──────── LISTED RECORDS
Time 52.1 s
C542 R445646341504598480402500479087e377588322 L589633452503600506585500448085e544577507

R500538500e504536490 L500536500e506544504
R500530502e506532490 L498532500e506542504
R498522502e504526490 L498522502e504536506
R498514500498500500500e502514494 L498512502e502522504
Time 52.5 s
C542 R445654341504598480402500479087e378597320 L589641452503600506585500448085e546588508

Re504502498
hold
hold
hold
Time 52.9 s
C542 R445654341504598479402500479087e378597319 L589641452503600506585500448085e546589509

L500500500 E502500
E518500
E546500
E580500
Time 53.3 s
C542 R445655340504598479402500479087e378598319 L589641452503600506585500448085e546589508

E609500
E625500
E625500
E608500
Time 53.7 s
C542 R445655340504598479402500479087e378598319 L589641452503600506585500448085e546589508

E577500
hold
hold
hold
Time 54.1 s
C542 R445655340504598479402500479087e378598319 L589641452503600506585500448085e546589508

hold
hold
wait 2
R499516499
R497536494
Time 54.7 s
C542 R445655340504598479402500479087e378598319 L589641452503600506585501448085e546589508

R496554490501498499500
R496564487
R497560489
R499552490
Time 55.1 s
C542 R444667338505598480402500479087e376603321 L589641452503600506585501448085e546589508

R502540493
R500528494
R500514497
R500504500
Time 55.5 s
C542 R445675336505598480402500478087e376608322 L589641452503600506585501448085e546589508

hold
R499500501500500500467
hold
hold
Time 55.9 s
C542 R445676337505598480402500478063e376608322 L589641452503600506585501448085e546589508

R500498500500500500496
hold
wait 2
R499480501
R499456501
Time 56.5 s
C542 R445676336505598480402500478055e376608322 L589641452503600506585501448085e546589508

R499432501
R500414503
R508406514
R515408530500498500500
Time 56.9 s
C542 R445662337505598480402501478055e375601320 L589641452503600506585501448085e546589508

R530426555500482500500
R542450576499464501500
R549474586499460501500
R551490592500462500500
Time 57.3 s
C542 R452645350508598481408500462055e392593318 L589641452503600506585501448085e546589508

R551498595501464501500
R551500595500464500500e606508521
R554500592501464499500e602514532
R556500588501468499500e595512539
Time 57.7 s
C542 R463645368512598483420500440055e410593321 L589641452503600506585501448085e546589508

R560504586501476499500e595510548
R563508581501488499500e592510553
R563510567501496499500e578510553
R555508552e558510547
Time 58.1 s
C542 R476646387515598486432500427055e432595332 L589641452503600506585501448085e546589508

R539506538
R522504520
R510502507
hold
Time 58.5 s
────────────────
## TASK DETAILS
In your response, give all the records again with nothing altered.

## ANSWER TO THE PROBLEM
Time 52.1 s
C542 R445646341504598480402500479087e377588322 L589633452503600506585500448085e544577507

R500538500e504536490 L500536500e506544504
R500530502e506532490 L498532500e506542504
R498522502e504526490 L498522502e504536506
R498514500498500500500e502514494 L498512502e502522504
Time 52.5 s
C542 R445654341504598480402500479087e378597320 L589641452503600506585500448085e546588508

Re504502498
hold
hold
hold
Time 52.9 s
C542 R445654341504598479402500479087e378597319 L589641452503600506585500448085e546589509

L500500500 E502500
E518500
E546500
E580500
Time 53.3 s
C542 R445655340504598479402500479087e378598319 L589641452503600506585500448085e546589508

E609500
E625500
E625500
E608500
Time 53.7 s
C542 R445655340504598479402500479087e378598319 L589641452503600506585500448085e546589508

E577500
hold
hold
hold
Time 54.1 s
C542 R445655340504598479402500479087e378598319 L589641452503600506585500448085e546589508

hold
hold
wait 2
R499516499
R497536494
Time 54.7 s
C542 R445655340504598479402500479087e378598319 L589641452503600506585501448085e546589508

R496554490501498499500
R496564487
R497560489
R499552490
Time 55.1 s
C542 R444667338505598480402500479087e376603321 L589641452503600506585501448085e546589508

R502540493
R500528494
R500514497
R500504500
Time 55.5 s
C542 R445675336505598480402500478087e376608322 L589641452503600506585501448085e546589508

hold
R499500501500500500467
hold
hold
Time 55.9 s
C542 R445676337505598480402500478063e376608322 L589641452503600506585501448085e546589508

R500498500500500500496
hold
wait 2
R499480501
R499456501
Time 56.5 s
C542 R445676336505598480402500478055e376608322 L589641452503600506585501448085e546589508

R499432501
R500414503
R508406514
R515408530500498500500
Time 56.9 s
C542 R445662337505598480402501478055e375601320 L589641452503600506585501448085e546589508

R530426555500482500500
R542450576499464501500
R549474586499460501500
R551490592500462500500
Time 57.3 s
C542 R452645350508598481408500462055e392593318 L589641452503600506585501448085e546589508

R551498595501464501500
R551500595500464500500e606508521
R554500592501464499500e602514532
R556500588501468499500e595512539
Time 57.7 s
C542 R463645368512598483420500440055e410593321 L589641452503600506585501448085e546589508

R560504586501476499500e595510548
R563508581501488499500e592510553
R563510567501496499500e578510553
R555508552e558510547
Time 58.1 s
C542 R476646387515598486432500427055e432595332 L589641452503600506585501448085e546589508

R539506538
R522504520
R510502507
hold
Time 58.5 s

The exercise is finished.